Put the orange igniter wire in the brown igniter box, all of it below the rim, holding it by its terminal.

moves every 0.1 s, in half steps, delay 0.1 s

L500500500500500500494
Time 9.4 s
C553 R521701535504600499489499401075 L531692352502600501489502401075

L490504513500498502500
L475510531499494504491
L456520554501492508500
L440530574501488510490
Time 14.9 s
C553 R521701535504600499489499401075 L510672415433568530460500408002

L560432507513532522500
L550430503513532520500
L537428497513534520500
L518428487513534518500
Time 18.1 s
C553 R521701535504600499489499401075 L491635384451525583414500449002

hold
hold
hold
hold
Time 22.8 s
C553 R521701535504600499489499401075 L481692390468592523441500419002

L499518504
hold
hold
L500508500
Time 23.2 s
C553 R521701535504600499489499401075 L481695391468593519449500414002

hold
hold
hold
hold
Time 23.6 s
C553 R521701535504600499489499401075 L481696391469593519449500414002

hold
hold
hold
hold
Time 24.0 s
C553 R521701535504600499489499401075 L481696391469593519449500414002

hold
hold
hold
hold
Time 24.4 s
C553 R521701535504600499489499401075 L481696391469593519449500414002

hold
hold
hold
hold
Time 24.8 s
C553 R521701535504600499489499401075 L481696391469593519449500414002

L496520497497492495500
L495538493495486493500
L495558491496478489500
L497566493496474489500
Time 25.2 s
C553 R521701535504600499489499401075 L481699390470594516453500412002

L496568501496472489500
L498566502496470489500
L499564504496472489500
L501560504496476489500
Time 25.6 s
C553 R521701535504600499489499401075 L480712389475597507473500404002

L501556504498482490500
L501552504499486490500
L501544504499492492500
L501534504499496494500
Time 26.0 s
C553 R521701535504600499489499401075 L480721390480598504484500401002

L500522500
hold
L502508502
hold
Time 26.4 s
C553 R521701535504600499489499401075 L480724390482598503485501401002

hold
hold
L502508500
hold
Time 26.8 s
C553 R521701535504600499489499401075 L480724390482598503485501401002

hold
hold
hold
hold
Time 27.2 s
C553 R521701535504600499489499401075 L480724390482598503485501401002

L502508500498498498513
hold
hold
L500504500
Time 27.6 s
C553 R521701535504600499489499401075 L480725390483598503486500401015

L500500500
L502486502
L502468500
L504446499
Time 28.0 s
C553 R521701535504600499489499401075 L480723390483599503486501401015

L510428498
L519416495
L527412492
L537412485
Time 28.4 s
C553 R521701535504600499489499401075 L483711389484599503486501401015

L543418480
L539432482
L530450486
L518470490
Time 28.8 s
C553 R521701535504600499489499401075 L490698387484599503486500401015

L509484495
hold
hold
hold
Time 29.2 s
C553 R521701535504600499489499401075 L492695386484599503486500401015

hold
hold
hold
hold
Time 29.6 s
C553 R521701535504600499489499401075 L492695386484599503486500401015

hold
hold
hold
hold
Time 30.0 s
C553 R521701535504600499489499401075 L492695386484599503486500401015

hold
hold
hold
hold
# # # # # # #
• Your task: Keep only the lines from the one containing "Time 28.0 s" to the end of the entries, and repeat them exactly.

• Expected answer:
Time 28.0 s
C553 R521701535504600499489499401075 L480723390483599503486501401015

L510428498
L519416495
L527412492
L537412485
Time 28.4 s
C553 R521701535504600499489499401075 L483711389484599503486501401015

L543418480
L539432482
L530450486
L518470490
Time 28.8 s
C553 R521701535504600499489499401075 L490698387484599503486500401015

L509484495
hold
hold
hold
Time 29.2 s
C553 R521701535504600499489499401075 L492695386484599503486500401015

hold
hold
hold
hold
Time 29.6 s
C553 R521701535504600499489499401075 L492695386484599503486500401015

hold
hold
hold
hold
Time 30.0 s
C553 R521701535504600499489499401075 L492695386484599503486500401015

hold
hold
hold
hold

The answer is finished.